The oil prices were rather stable in December, going up by only 2 percent over November 2017. They had jacked up by 9 percent in October 2017, but the government’s response was a 1.9 percent increase in gasoline prices. Other instances of month-on-month rise in international oil prices from Jul-Sep resulted in little to no increase in petroleum product prices. That is where the real problem was.

Recall that the Finance Ministry in that period was briefly headed by Ishaq Dar who later went on leaves. The continuous court appearances and NAB proceedings meant he had little time to make the tough and right calls. His last few months ever since the NAB hearings cost the country some precious tax revenue. Miftah, in his first week at the office, has shown more clarity and sense of direction in taking the right yet tough step.

This column has long maintained that oil prices have to be a pass on item, especially when the oil import bill has reached new highs. Pricing is one critical tool to curb unnecessary demand, without hurting any taxation targets, as the necessary demand would ensure enough revenue is generated even at high rates.

The government had adopted the practice of fortnight petroleum products’ price revision, which for some reason was discontinued after just two months. That could still be adopted, especially in times of rising global oil prices, to reduce risk of losing out on revenues.
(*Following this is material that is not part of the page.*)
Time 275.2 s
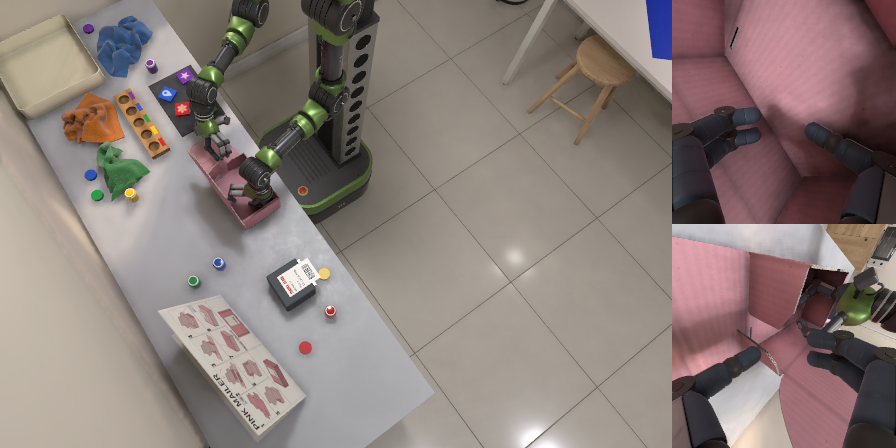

At the same time, an eye or two, need to be kept on the diesel prices. The GST on diesel still appears to be on the higher side, despite having come down from 35.5 percent in August 2017. Bear in mind, diesel price and consumption has more far reaching consequences on the broader economy, and the idea is to not curb the usage. Prices are high enough to achieve revenue collection targets, even if the GST is reduced to the standard 17 percent.